For those interested, here are some of the BBS’ I called besides the ones that have already been mentioned: The Dynamite BBS, Windsor Footnote, Windsor Download, Czar’s Land, The Beacon, Second Sinister, Windsor ITC, Body Count BBS, The Abyss, Limbo BBS, Purple Haze, The Outhouse, The Kombatant, and The Swamp.
Just as things in the BBS scene began to fade away, I ran a low-resolution (ANSI/ASCII) art group which had five releases (one of which was released in my absence after I disappeared from the scene). There are so many other memories, aspects to this, much of which is probably not very well preserved or accessible. For all the efforts to relive the past, such as the BBS Documentary, there are still large black holes in the records. Much of this past, even from the early to mid 1990′s, has simply disappeared off the map, so to speak. It might be a good thing in some ways, and a bad thing in others ways. Some of it here will return back here and there, but for the most part it is gone for good.
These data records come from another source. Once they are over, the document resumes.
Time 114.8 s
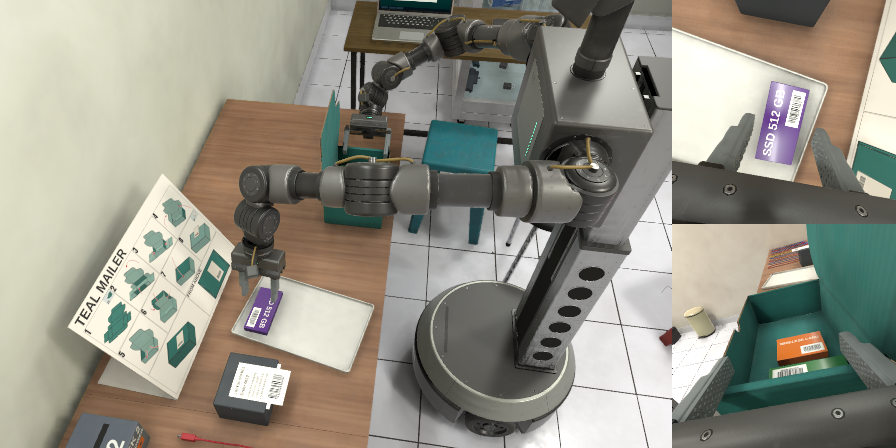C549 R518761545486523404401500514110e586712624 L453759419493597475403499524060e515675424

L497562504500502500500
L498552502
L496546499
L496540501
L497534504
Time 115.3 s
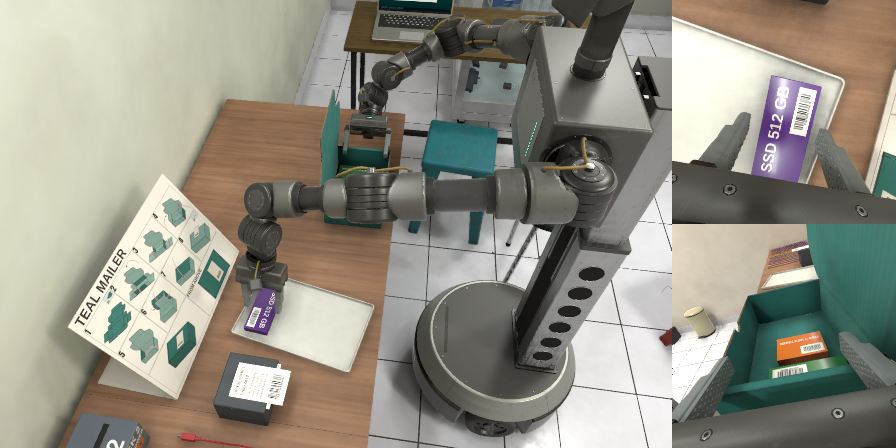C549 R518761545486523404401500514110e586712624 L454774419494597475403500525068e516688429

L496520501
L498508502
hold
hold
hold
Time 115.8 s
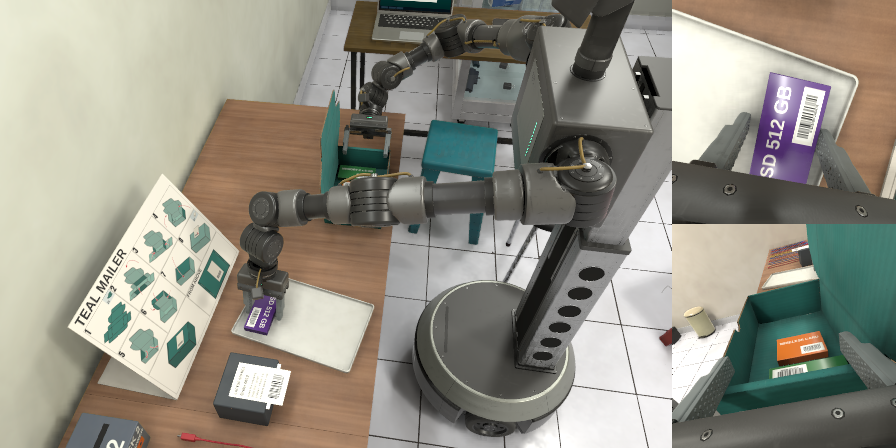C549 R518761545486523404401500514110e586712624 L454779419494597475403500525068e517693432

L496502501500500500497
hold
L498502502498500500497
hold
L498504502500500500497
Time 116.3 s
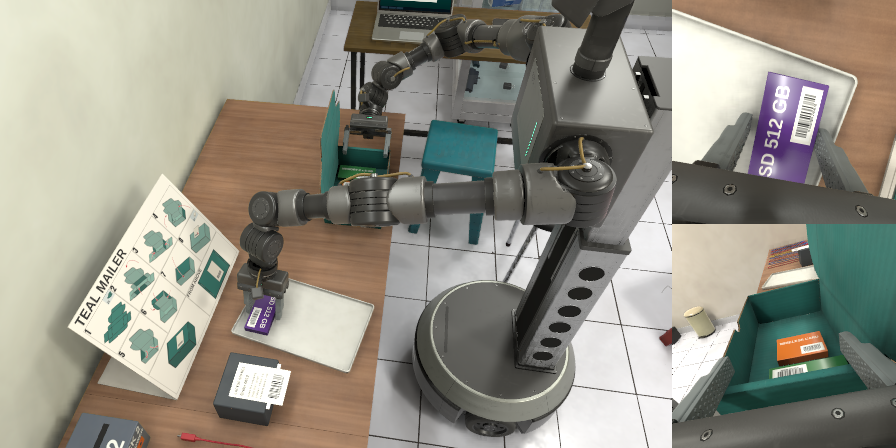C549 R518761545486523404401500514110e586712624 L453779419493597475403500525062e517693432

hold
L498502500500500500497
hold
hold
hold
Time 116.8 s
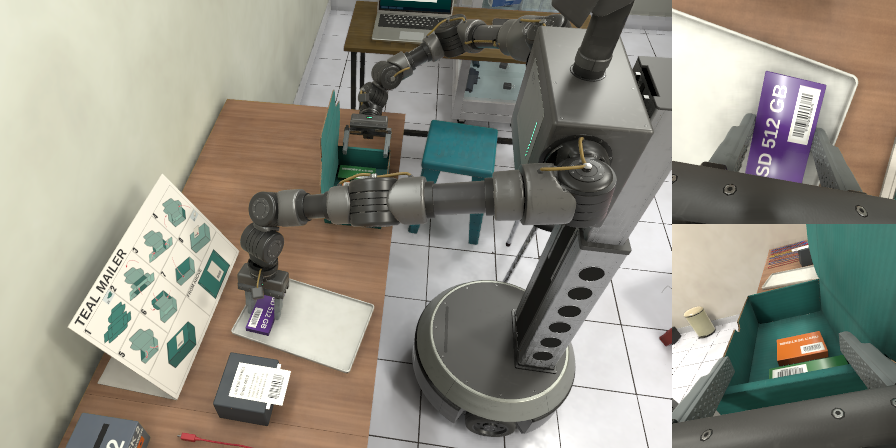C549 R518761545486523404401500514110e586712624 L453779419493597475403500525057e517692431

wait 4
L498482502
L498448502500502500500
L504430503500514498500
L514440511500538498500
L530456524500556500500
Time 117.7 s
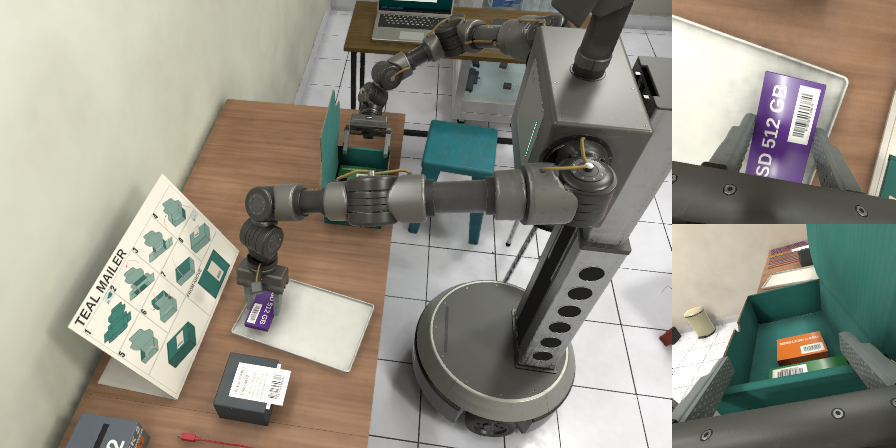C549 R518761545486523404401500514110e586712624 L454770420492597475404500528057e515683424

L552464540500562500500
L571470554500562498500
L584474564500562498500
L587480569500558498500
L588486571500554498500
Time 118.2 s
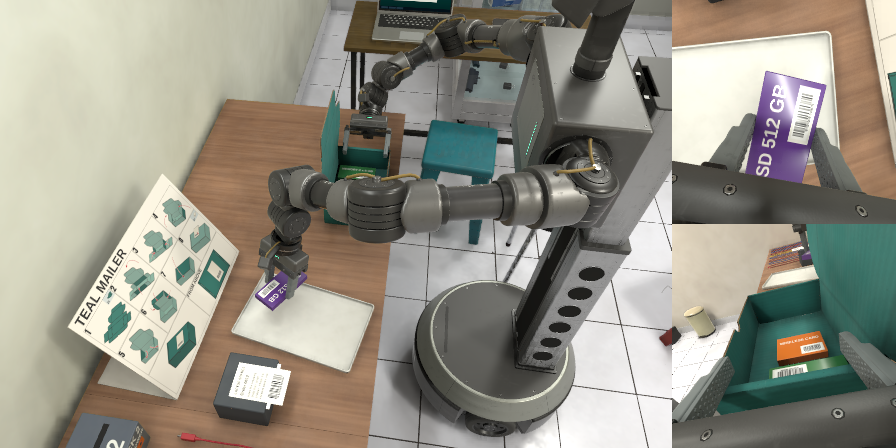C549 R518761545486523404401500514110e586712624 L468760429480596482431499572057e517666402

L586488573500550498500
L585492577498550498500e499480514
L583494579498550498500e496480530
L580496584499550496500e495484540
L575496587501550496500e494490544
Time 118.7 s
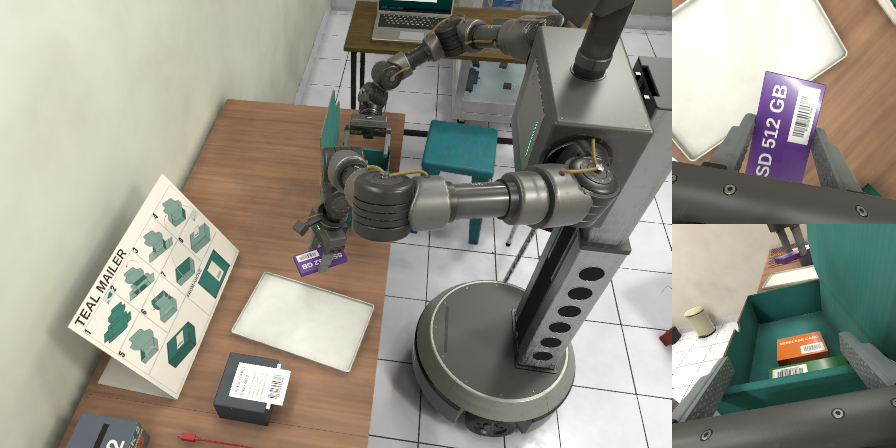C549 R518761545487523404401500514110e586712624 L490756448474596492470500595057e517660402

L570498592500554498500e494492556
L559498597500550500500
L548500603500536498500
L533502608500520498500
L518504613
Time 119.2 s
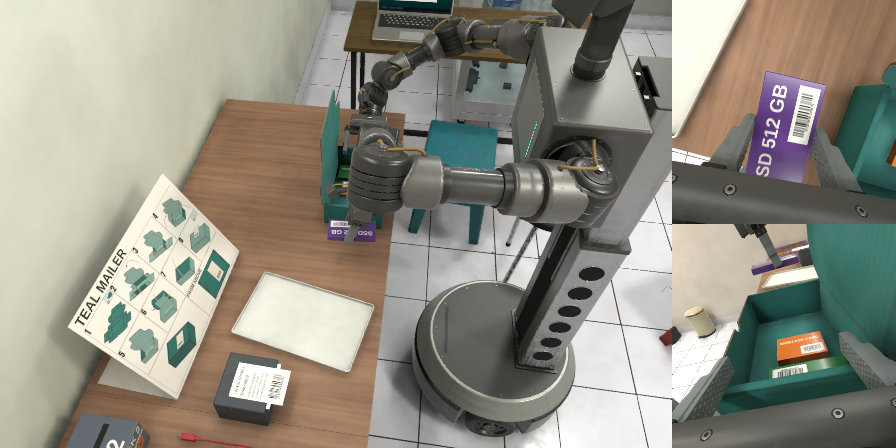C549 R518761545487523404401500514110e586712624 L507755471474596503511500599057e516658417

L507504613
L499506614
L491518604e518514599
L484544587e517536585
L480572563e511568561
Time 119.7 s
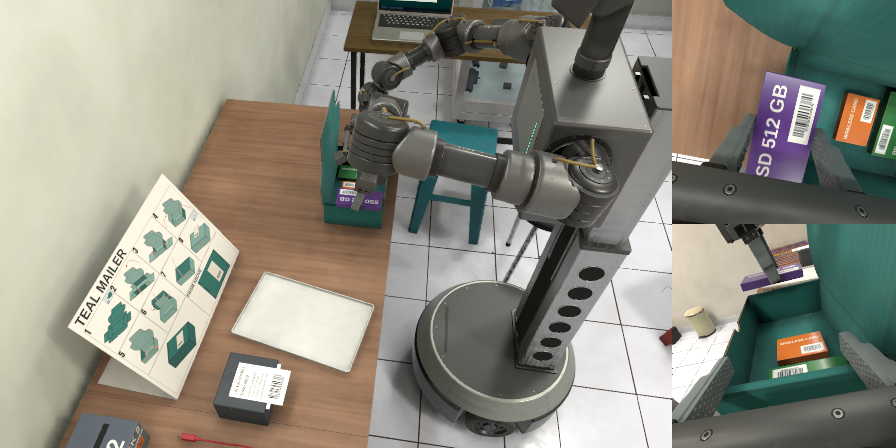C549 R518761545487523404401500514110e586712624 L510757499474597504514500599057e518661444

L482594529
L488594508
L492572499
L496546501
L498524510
It seems enough hard drives have died or been erased and memories forgotten in order for much of this socio-cultural history to disappear. And anything that is unearthed will be a small sliver of the whole narrative of what went on.
While “cyberspace” certainly has evolved since then, many things for the better, there’s clearly something different now, and, I think, something lost. But as a whole, I don’t think I’d go backwards if I could. Technological change changes us, and nostalgia aside, we are not the same sort of people that enjoyed in the BBS scene back in the 80′s and 90′s.